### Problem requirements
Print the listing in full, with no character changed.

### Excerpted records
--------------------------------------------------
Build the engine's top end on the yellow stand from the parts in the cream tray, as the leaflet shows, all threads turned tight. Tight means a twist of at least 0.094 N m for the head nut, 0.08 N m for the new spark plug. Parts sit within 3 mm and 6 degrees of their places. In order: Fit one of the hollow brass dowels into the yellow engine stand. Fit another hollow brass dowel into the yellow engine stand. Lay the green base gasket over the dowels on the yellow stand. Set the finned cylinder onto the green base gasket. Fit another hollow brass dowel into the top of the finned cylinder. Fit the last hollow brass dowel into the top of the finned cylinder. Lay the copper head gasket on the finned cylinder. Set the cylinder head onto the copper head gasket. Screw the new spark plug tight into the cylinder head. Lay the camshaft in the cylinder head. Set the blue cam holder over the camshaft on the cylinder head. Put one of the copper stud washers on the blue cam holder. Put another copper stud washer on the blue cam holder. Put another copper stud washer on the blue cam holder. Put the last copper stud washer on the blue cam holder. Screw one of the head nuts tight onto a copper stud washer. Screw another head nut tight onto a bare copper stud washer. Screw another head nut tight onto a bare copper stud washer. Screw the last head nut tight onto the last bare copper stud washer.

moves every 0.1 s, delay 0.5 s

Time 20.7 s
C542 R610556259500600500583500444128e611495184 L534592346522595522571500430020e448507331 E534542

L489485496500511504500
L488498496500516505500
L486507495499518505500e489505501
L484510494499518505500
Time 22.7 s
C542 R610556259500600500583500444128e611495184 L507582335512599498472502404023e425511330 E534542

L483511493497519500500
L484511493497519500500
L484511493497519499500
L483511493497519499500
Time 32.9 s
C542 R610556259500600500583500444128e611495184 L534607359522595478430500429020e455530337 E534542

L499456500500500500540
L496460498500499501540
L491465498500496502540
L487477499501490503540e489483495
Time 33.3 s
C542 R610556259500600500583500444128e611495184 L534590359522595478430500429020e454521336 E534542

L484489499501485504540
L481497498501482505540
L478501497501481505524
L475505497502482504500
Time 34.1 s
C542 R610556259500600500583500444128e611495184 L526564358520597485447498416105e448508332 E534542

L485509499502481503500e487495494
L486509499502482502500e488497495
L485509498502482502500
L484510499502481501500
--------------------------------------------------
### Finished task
Build the engine's top end on the yellow stand from the parts in the cream tray, as the leaflet shows, all threads turned tight. Tight means a twist of at least 0.094 N m for the head nut, 0.08 N m for the new spark plug. Parts sit within 3 mm and 6 degrees of their places. In order: Fit one of the hollow brass dowels into the yellow engine stand. Fit another hollow brass dowel into the yellow engine stand. Lay the green base gasket over the dowels on the yellow stand. Set the finned cylinder onto the green base gasket. Fit another hollow brass dowel into the top of the finned cylinder. Fit the last hollow brass dowel into the top of the finned cylinder. Lay the copper head gasket on the finned cylinder. Set the cylinder head onto the copper head gasket. Screw the new spark plug tight into the cylinder head. Lay the camshaft in the cylinder head. Set the blue cam holder over the camshaft on the cylinder head. Put one of the copper stud washers on the blue cam holder. Put another copper stud washer on the blue cam holder. Put another copper stud washer on the blue cam holder. Put the last copper stud washer on the blue cam holder. Screw one of the head nuts tight onto a copper stud washer. Screw another head nut tight onto a bare copper stud washer. Screw another head nut tight onto a bare copper stud washer. Screw the last head nut tight onto the last bare copper stud washer.

moves every 0.1 s, delay 0.5 s

Time 20.7 s
C542 R610556259500600500583500444128e611495184 L534592346522595522571500430020e448507331 E534542

L489485496500511504500
L488498496500516505500
L486507495499518505500e489505501
L484510494499518505500
Time 22.7 s
C542 R610556259500600500583500444128e611495184 L507582335512599498472502404023e425511330 E534542

L483511493497519500500
L484511493497519500500
L484511493497519499500
L483511493497519499500
Time 32.9 s
C542 R610556259500600500583500444128e611495184 L534607359522595478430500429020e455530337 E534542

L499456500500500500540
L496460498500499501540
L491465498500496502540
L487477499501490503540e489483495
Time 33.3 s
C542 R610556259500600500583500444128e611495184 L534590359522595478430500429020e454521336 E534542

L484489499501485504540
L481497498501482505540
L478501497501481505524
L475505497502482504500
Time 34.1 s
C542 R610556259500600500583500444128e611495184 L526564358520597485447498416105e448508332 E534542

L485509499502481503500e487495494
L486509499502482502500e488497495
L485509498502482502500
L484510499502481501500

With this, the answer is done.